Functional Medicine 101 Part 4: It’s in the Genes

In this four-part series Functional Medicine 101, I’m trying to lay a groundwork for understanding what Functional Medicine has to offer us. In the first article, we looked at why a new approach is necessary; in the second, we talked about the way Functional Medicine approaches health and the causes of chronic illnesses. In the third, we looked at infections vs chronic diseases. In this, the last of this introduction to Functional Medicine, I want to take a look at a topic we have yet to address in these articles: how Functional Medicine sees health and disease in terms of our genetics.

Though Swiss physiological chemist Friedrich Miescher first identified what would become DNA in 1869, the age of DNA perhaps came to maturity in 1950 when American biologist James Watson and English physicist Francis Crick identified the double helix we all got to see in colorful 3-D in high school. Since DNA research really took off, the predominant thought has been that our genetic makeup determines what kind of chronic diseases we’re most likely to get. Think of the questionnaires that ask about family history of stroke, heart disease, asthma, cataracts, diabetes, and other conditions. These represent an overall way of thinking that theorizes your genes determine your health.

Functional Medicine breaks from this way of thinking, too, as well as the disease-centered model we talked about in previous posts. Instead of thinking we’re destined to have trouble with certain conditions because of our genetics, Functional Medicine believes that the conditions we experience are based on how our genes are stimulated. This line of thinking says that while we may have certain hereditary predispositions, specific stimulators can trigger our genes—and our environment and our lifestyle chief among these.

Think about it for a moment: if your potential for chronic illnesses, which may be in your genes, is affected by what’s going on around you and the behaviors you practice, then we can affect the system. We can change the way our genes are stimulated or triggered, because we can alter what is in our control: our lifestyle. Lifestyle and environment influence our biological functions, but more than that, it impacts our genetic predispositions.

You Can Change the Story

Medical practitioners aren’t supposed to be gamblers looking for the right drug combination that will actually work and change the out-of-whack metabolic processes that cause your chronic disease. In the Functional Medicine model, they’re detectives who listen to patients’ stories, look at their environment, lifestyle, and heritage and help determine a course of action to change the course of their future history.

Perhaps you don’t think our genes change based on external circumstances? This is the very mechanism that fires up your immune system when you’re exposed to a flu or cold—environmental factors.

But there’s more: environment isn’t the only thing that triggers genes. Lifestyle does too, which Dr. Dean Ornish proved with a landmark study on heart disease. In his study, a control group suffering from cardiovascular disease continued their current lifestyle. A test group with the same condition changed their lifestyle to include a healthier diet richer in whole grains and vegetables and light on fat. They also exercised regularly and practiced stress-management techniques.

After five years, the results surprised those who think genetics determine it all. The group who’d changed their lifestyle overall saw improvement and reduction of plaque, a trend that only continued and improved more dramatically as time went on. The control group, however, continued to worsen and suffered more cardiac events on average. Through a lifestyle change of diet and exercise, the test group had effectively changed the story of their future by taking control of the some of the factors influencing their genes.

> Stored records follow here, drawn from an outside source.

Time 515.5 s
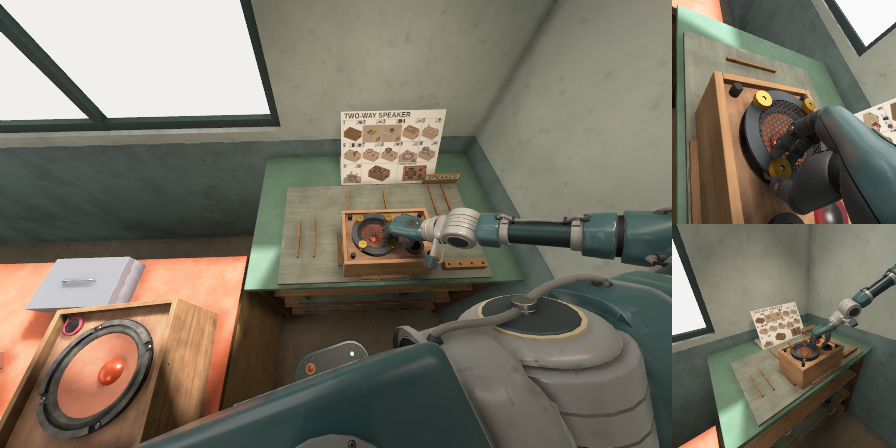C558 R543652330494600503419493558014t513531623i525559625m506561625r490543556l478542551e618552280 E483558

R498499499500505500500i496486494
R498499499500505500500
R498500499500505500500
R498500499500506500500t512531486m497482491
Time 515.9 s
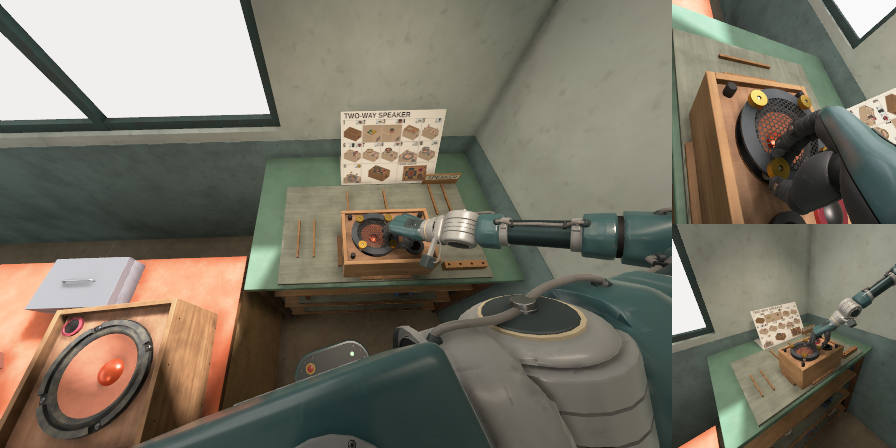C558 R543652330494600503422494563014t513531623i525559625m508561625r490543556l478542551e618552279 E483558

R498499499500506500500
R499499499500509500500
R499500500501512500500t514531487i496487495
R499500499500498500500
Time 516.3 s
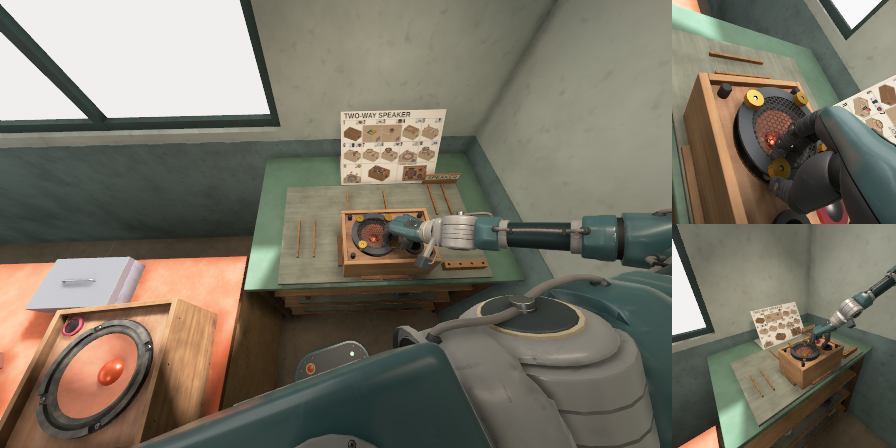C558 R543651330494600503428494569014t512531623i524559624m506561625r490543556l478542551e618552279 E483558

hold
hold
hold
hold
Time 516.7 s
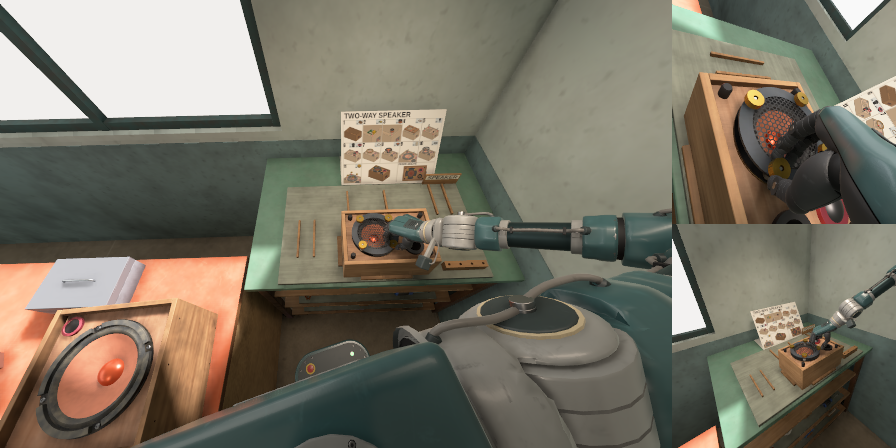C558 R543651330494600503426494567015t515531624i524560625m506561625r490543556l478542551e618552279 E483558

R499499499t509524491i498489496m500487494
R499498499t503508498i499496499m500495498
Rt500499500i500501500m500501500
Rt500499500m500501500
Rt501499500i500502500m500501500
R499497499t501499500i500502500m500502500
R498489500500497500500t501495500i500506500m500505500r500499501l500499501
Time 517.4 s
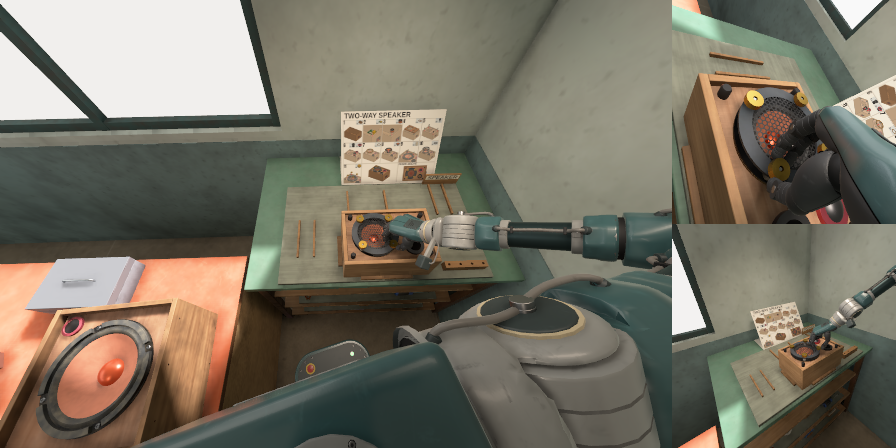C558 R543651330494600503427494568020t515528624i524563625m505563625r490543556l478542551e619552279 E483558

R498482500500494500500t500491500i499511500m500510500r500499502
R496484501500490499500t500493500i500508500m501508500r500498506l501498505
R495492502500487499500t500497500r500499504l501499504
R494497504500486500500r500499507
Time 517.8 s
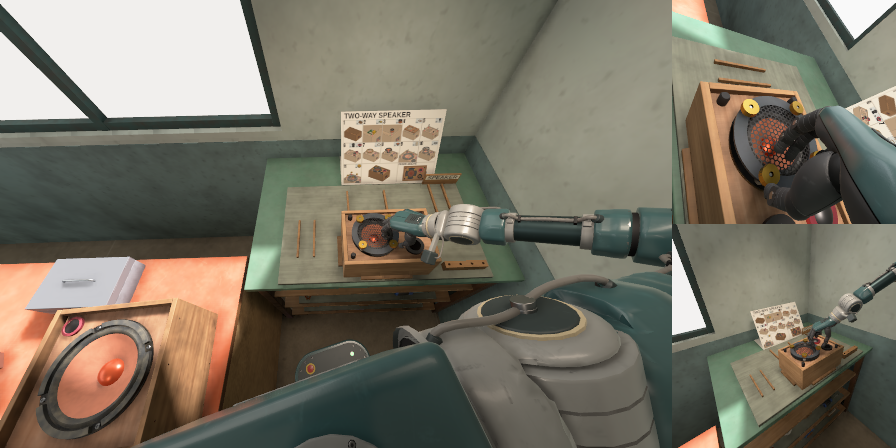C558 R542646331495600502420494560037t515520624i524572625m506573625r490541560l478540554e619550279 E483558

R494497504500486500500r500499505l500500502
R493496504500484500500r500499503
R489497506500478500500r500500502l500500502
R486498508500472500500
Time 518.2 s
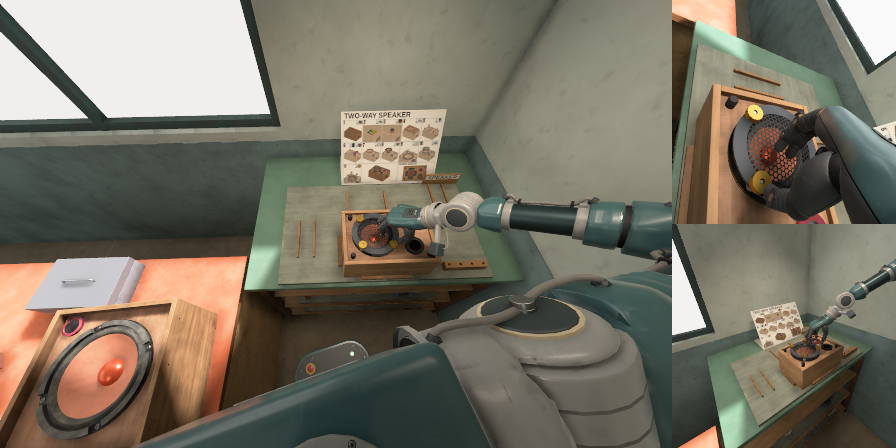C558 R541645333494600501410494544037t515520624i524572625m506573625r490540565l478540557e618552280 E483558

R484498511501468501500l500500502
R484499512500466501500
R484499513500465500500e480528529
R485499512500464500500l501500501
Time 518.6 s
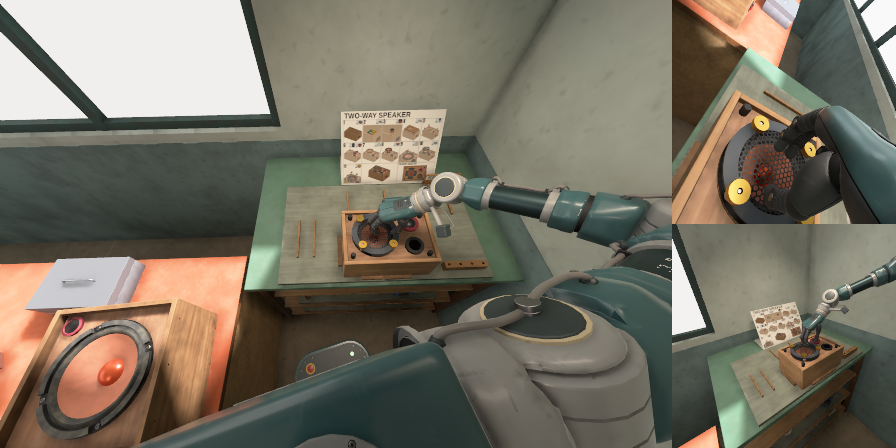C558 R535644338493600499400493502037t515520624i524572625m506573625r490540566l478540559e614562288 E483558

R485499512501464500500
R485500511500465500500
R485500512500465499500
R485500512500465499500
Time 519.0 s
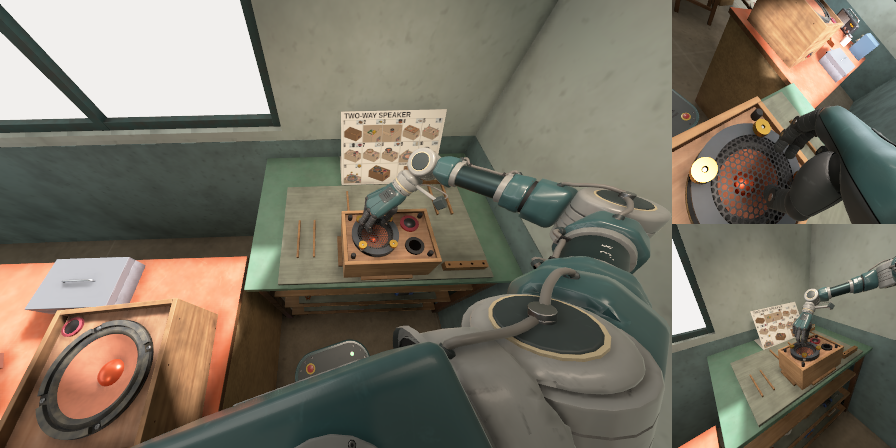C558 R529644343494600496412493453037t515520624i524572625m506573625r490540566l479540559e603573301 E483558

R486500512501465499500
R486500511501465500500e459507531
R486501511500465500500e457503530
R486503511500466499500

The same way we’d try to change jobs to avoid breathing asbestos or get away from second hand smoke to prevent getting lung cancer (changing our environment), we can change our lifestyle by learning to eat right for our body’s particular needs. Just as no two of us are alike genetically, no two of our needs are identical, either.

The growing field of Functional Medicine is at the forefront of helping patients take control of some of the factors that impact their health by carefully listening and partnering with patients; treating patients as people, not symptoms; and helping them identify the environmental and lifestyle factors they can control.

We can influence our metabolic processes at the genetic level through changes like diet, exercise, and supplementation. No other field of medicine is pioneering new, holistic approaches like this, and I am excited to be part of a new way of thinking that puts power back in people’s hands instead of just looking for a drug to combat a fate of chronic illness that genes predestine us to have.

In these articles, we have only barely scratched the surface of understanding the changes in thinking, treatment, and model that Functional Medicine offers patients. I’ll try to break down more of this emerging field of hope for you in future articles, but I hope that you now have a better understanding of Functional Medicine.